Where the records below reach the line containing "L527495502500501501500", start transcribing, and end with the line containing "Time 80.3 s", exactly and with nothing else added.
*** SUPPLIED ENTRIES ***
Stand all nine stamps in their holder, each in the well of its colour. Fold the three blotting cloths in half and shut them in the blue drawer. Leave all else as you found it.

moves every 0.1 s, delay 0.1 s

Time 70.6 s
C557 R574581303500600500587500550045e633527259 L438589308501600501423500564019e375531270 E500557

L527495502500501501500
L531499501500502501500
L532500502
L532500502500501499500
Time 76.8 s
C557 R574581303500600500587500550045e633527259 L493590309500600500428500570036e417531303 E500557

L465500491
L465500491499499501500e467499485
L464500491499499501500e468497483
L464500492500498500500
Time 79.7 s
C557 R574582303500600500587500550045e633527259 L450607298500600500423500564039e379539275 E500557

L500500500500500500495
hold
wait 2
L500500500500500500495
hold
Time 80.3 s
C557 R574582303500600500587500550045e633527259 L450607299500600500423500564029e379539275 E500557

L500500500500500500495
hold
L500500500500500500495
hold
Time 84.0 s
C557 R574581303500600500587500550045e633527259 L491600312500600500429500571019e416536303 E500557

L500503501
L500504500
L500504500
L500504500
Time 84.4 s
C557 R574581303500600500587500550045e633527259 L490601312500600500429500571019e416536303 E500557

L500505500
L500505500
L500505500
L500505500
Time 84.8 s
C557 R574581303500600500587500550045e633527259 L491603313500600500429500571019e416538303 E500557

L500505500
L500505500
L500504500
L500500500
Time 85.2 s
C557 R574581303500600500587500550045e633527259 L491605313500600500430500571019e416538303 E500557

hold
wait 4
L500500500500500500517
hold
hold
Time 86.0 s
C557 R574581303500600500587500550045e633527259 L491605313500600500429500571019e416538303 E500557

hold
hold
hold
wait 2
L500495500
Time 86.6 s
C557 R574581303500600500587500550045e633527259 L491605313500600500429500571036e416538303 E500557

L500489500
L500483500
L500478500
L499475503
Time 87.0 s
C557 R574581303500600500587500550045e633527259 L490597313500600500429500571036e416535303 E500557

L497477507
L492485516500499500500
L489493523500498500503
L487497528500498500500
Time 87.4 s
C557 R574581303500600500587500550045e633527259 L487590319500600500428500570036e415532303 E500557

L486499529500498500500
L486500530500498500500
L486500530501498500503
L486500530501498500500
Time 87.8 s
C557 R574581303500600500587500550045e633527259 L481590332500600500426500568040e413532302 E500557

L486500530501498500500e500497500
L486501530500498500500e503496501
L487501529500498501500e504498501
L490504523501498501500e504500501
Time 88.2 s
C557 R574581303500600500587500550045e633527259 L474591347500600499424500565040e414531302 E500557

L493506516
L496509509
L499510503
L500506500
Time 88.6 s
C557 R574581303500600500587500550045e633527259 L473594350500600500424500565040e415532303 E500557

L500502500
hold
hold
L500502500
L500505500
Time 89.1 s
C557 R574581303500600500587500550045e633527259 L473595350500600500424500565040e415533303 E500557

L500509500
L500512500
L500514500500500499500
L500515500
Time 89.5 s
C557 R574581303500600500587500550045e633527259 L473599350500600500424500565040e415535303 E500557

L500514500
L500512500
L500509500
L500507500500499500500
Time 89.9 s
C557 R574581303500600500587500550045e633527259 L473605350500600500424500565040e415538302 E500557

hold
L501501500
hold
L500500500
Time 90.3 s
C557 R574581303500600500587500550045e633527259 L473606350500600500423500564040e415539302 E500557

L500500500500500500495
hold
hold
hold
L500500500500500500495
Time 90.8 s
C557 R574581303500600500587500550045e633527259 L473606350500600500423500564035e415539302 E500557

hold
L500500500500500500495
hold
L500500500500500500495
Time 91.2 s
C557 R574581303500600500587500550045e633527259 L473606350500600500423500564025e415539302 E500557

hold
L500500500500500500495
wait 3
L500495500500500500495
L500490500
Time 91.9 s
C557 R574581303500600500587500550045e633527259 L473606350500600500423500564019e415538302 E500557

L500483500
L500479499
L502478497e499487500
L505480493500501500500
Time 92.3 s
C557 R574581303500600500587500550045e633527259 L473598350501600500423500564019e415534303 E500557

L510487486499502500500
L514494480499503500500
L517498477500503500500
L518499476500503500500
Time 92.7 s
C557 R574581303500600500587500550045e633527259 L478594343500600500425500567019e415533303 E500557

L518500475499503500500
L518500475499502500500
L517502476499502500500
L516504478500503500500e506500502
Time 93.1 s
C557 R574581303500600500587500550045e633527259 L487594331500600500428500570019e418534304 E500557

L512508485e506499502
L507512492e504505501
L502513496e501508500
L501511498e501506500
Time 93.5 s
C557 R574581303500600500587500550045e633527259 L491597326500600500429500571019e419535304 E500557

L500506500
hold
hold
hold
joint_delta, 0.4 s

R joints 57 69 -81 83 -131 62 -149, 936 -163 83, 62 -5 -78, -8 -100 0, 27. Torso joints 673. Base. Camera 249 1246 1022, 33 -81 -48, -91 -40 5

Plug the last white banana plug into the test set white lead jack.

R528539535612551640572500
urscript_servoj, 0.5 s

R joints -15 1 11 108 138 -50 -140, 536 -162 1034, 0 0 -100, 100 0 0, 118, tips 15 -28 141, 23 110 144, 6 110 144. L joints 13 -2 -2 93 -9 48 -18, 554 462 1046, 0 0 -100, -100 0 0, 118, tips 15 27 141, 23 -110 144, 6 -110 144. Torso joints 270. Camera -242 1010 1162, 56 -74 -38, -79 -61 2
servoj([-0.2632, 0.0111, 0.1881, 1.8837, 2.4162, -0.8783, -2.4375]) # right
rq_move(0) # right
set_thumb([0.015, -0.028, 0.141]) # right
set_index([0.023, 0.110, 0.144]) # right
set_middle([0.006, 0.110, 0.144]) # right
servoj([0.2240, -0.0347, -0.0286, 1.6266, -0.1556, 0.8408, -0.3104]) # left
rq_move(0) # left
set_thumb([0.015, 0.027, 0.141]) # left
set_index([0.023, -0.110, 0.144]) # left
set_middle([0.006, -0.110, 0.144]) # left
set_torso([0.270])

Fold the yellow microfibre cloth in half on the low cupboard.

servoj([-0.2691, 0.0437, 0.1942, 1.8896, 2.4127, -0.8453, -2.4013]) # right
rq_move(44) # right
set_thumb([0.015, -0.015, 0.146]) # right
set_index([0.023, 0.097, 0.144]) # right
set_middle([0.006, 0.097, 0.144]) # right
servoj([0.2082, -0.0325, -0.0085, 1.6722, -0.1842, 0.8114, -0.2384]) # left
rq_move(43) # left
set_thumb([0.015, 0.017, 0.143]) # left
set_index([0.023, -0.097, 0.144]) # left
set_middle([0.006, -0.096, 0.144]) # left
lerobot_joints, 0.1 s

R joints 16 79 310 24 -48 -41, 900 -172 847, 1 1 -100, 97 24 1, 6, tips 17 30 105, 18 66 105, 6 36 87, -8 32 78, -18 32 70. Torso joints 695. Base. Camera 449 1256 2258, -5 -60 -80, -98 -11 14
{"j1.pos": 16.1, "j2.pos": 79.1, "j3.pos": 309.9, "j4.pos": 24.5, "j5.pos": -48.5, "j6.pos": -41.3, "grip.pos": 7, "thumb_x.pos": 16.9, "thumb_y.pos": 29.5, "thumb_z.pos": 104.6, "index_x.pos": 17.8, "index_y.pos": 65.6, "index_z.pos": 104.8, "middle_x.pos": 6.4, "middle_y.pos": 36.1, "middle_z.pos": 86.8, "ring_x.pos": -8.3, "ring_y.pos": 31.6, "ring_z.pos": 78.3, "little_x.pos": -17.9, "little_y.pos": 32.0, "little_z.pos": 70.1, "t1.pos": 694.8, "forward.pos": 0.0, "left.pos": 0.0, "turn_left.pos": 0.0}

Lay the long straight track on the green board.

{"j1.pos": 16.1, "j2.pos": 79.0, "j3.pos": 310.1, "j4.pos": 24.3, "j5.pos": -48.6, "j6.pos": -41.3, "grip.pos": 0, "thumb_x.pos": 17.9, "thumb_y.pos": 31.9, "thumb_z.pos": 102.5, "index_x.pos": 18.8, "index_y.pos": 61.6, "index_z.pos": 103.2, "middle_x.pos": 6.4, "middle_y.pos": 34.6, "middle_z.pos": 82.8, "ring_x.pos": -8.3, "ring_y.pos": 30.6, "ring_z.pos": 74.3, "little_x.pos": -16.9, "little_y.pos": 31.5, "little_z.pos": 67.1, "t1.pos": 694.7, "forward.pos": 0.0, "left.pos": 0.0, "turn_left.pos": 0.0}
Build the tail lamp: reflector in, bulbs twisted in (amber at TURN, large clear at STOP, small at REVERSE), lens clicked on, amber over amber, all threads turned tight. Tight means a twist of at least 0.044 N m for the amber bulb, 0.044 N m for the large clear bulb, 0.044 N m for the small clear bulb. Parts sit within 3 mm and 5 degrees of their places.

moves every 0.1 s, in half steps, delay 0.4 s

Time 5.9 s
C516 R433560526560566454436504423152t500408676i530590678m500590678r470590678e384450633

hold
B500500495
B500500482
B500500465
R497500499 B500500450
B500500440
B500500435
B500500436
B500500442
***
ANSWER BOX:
L527495502500501501500
L531499501500502501500
L532500502
L532500502500501499500
Time 76.8 s
C557 R574581303500600500587500550045e633527259 L493590309500600500428500570036e417531303 E500557

L465500491
L465500491499499501500e467499485
L464500491499499501500e468497483
L464500492500498500500
Time 79.7 s
C557 R574582303500600500587500550045e633527259 L450607298500600500423500564039e379539275 E500557

L500500500500500500495
hold
wait 2
L500500500500500500495
hold
Time 80.3 s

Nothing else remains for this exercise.